DMITRY: Yes, it is possible to teach, yes. This is literacy. Elementary. You should program at nine o'clock, but learn human languages sooner. Programming languages and human languages are fundamentally different.
How to learn math and programming
SERGEY: To be good at math, you need long-term training; you need to study it for years. It seems to be the same with programming. You can't sit down and learn programming in a short period of time. The brain should probably identify the pattern. This is how I explain it to myself.
DMITRY: No, look, if you want to become a professional programmer, you have to know a lot of things there. I'm talking about something else: even if you don't have the slightest interest in this; you hate computers, at the age of nine or ten you should at least write a couple of scripts and code something. Just for general education. Without that, there would be too much mystery around how it all works. You don't have to spend a lot of time (set aside a semester), and then out of interest.
What to do differently
SERGEY: Knowing everything you know now, what would you like to know 10-20-30 years ago if you rewind a significant amount of time, what do you know now? What could dramatically and dramatically increase your efficiency and efficiency?
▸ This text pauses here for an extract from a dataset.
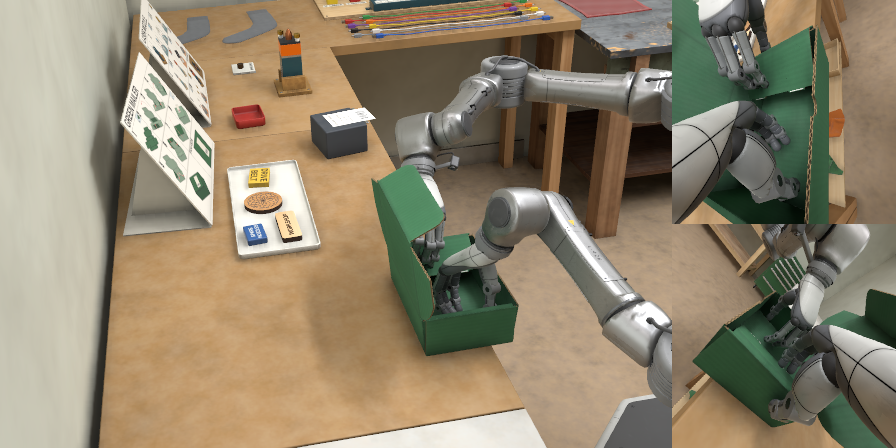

DMITRY: Professional, right? When I actually left the Academy of Geophysics to start programming, I had a minimal database, but there were a lot of holes. I had friends who were studying to be a computer scientist in graduate school, I borrowed educational materials from them and methodically went through many of them on their own: how the compiler works, how networks work. Well, the Faculty of Geology didn't teach that. VMC professors came, but they taught numerically. So I didn't want to be superficial; I wanted to know how it works. I was too lazy and didn't have the opportunity to go and get a second education, so I studied it at home. So well... you asked me what I wanted to know. Here it is. In part, I remember that. If I had wanted to be a professional programmer 30 years ago, I would have just gone to computer science instead of the geofaculty and VMC, well, in those conditions. I'm really not really sure that's the path I would take.
SERGEY: So there's more focus on computer science and applied mathematics, something like that?
DMITRY: Yes, yes, but I would go on expeditions as a laborer in the summer. It was great and useful, and it had a big impact on me. Yes, when we talked about programming skills, you compared it to math. I think this is not so much about mathematics as about structured formal thinking and the ability to formalize something. You want to program a Lego robot to crawl like a cockroach. You look at a cockroach and start to formalize what the cockroach does. This is logic and the ability to formalize what you see. Not some branch of math.